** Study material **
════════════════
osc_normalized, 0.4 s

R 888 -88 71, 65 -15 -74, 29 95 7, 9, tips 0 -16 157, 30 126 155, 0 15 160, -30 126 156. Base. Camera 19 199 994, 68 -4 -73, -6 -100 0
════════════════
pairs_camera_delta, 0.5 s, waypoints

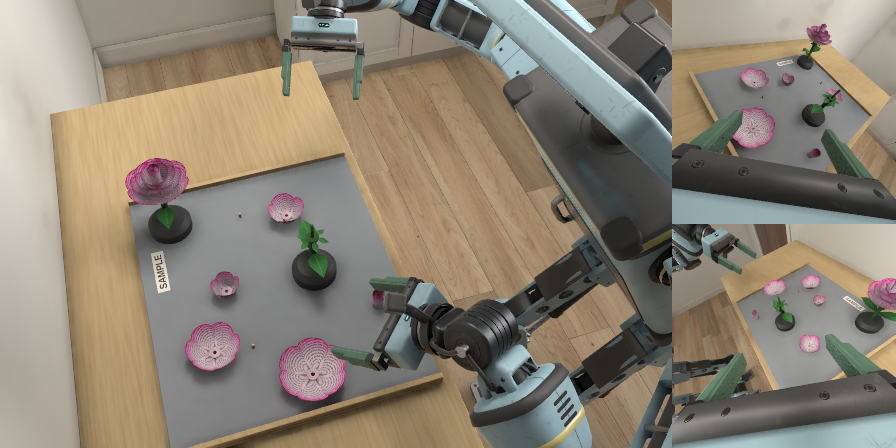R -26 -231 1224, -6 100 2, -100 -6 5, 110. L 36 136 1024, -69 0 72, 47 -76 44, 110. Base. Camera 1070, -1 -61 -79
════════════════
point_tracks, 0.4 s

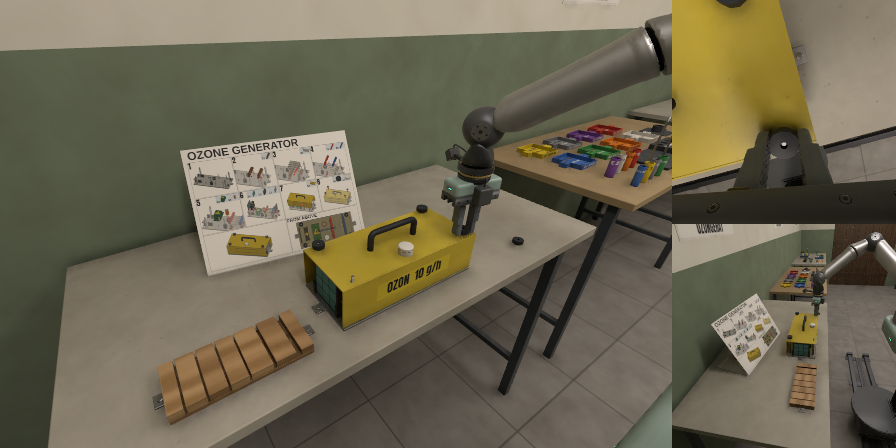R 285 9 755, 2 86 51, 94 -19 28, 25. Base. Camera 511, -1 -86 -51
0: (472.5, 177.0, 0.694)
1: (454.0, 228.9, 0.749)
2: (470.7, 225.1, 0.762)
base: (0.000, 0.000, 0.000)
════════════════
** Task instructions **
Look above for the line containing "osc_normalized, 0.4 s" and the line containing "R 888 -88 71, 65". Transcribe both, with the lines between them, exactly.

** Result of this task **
osc_normalized, 0.4 s

R 888 -88 71, 65 -15 -74, 29 95 7, 9, tips 0 -16 157, 30 126 155, 0 15 160, -30 126 156. Base. Camera 19 199 994, 68 -4 -73, -6 -100 0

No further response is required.